В итоге она отвергнет и то и другое, ибо тянется к «замечательным людям», «героям». В качестве такового Берсенев приводит с собой болгарина Инсарова, борющегося за освобождение своей родины от турецкого ига. Это человек действия, причем действия не индивидуального, а коллективного, гражданского, то есть типаж, пока незнакомый России. Она выбирает именно его – словно в предчувствии тех перемен, которые сулит заглавие романа; в ее лице сама Россия пленилась этим столь недостающим ей типом. Так прочитывалась идейная подоплека книги уже первыми ее критиками.
Иначе говоря, все трое мужчин изначально расшифровывались современниками как схема, воплощение предписанных им амплуа. Между тем, на наш взгляд, и внешность их, и характеры, и высказывания выстраиваются еще и в другие системы смысловых оппозиций. Начнем с пары Берсенев – Шубин:
Один, на вид лет двадцати трех, высокого роста, черномазый, с острым и немного кривым носом, высоким лбом и сдержанною улыбкой на широких губах, лежал на спине и задумчиво глядел вдаль, слегка прищурив свои небольшие серые глазки; другой лежал на груди, подперев обеими руками кудрявую белокурую голову, и тоже глядел куда-то вдаль. Он был тремя годами старше своего товарища, но казался гораздо моложе; усы его едва пробились, и на подбородке вился легкий пух. Было что-то детски-миловидное, что-то привлекательно-изящное в мелких чертах его свежего, круглого лица, в его сладких, карих глазах, красивых, выпуклых губках и белых ручках.
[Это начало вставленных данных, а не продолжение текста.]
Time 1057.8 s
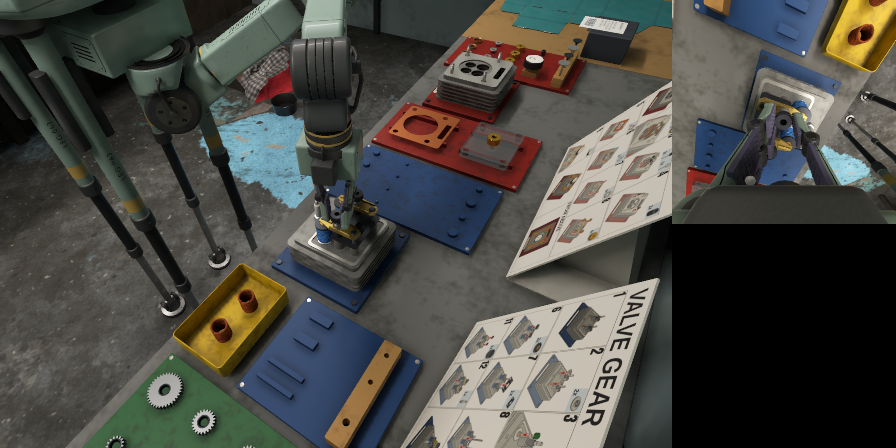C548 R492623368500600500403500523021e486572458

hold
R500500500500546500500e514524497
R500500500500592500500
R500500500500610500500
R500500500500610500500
Все в нем дышало счастливою веселостью здоровья, дышало молодостью – беспечностью, самонадеянностью, избалованностью, прелестью молодости. Он и поводил глазами, и улыбался, и подпирал голову, как это делают мальчики, которые знают, что на них охотно заглядываются. На нем было просторное белое пальто вроде блузы; голубой платок охватывал его тонкую шею, измятая соломенная шляпа валялась в траве возле него.
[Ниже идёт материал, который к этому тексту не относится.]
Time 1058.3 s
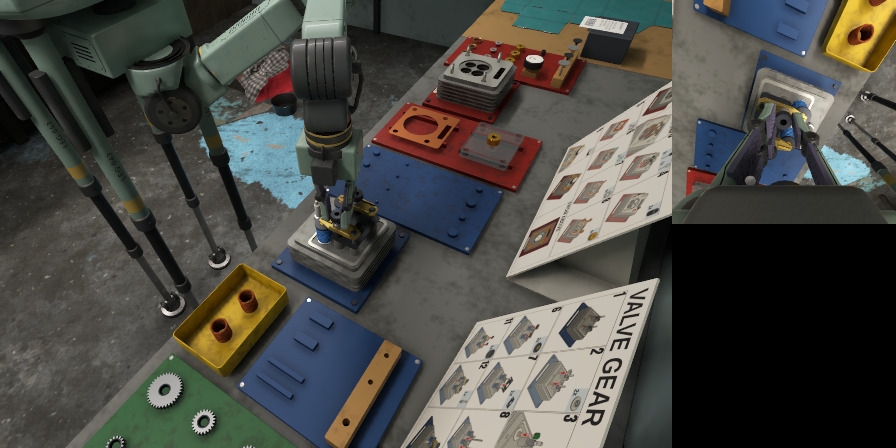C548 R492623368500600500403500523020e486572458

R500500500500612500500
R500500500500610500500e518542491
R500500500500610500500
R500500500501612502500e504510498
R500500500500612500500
В сравнении с ним его товарищ казался стариком, и никто бы не подумал, глядя на его угловатую фигуру, что и он наслаждается, что и ему хорошо. Он лежал неловко; его большая, кверху широкая, книзу заостренная голова неловко сидела на длинной шее; неловкость сказывалась в самом положении его рук, его туловища, плотно охваченного коротким черным сюртучком, его длинных ног с поднятыми коленями, подобных задним ножкам стрекозы[100]. Звали его Андреем Петровичем Берсеневым; его товарищ, белокурый молодой человек, прозывался Шубиным, Павлом Яковлевичем (3, 7–8 и сл.[101]).
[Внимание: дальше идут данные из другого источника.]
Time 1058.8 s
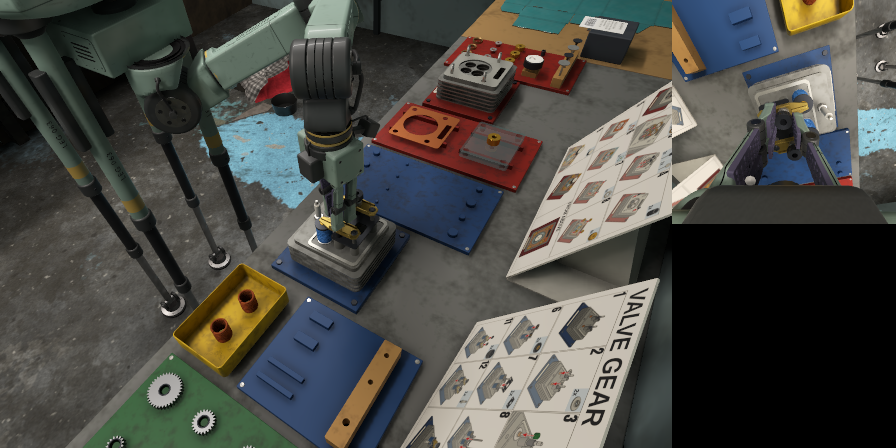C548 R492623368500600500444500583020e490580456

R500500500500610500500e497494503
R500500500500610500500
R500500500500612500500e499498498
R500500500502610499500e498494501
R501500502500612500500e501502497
Шубин и Берсенев противопоставлены здесь по возрасту (биологическому, а не паспортному): как персонаж молодой, даже «мальчик», – и старообразный («казался стариком»); противопоставлены по габаритам: как «мелкий» – и «высокий», «широкий», «большой», «длинный»; по цвету волос: как «белокурый» – и «черномазый»; по цвету глаз: «карих» – и «серых»; по общему абрису: как «округлый» – и «острый», «заостренный»; по цвету одежды: как «белый», «голубой» – и «черный»; по ее покрою: как «просторный» – «плотно охваченный»; по цвету рук: «белых» (даже не рук, а «ручек») – и «красных».
По оценкам внешности один «детски-миловидный», «привлекательно-изящный», другой – «неловкий», «угловатый», «неуклюжий», «кривой», «смешной».
По характеру они различаются еще резче. Шубин: «Все в нем дышало счастливою веселостью здоровья, дышало молодостью – беспечностью, самонадеянностью, избалованностью, прелестью молодости»; и «легкий пух» на его подбородке как бы придает «легкость» всему облику героя. Не таков Берсенев: «никто бы не подумал, глядя на его угловатую фигуру, что и он наслаждается, что и ему хорошо». По контрасту, читатель проецирует на образ Берсенева «тяжесть», хотя слово это и не сказано. В характеристике Шубина также участвуют слова «сладкий» и «выпуклый» («сладкие, выпуклые глаза»). По контрасту к этой «сладости» читатель должен спроецировать на Берсенева «горечь», но только гораздо ниже в тексте появится фраза: «Горько было Андрею Петровичу, и не шел ему в голову Раумер» (3, 84). Контрастом к выпуклым глазам, а шире – метафорической «выпуклости», то есть активной, самоуверенной жизненной установке Шубина, читатель вправе предположить «вогнутость». Хотя это слово в тексте не упоминается, оно могло бы служить превосходной метафорой для характера Берсенева. Действительно, перед нами полярные психологические типы: легкий и тяжелый, счастливый и несчастный, экстравертный и интравертный, «выпуклый», активный, и «вогнутый», страдательный. То же в речи персонажей: Шубин речист, а Берсенев мало того что пришепетывает, но и говорит мало и затрудненно: он «выражался неловко, с запинками, без нужды разводя руками». Видимо, его самовыражению мешает какой-то психологический дефект, какая-то неуверенность, в противоположность самонадеянности Шубина.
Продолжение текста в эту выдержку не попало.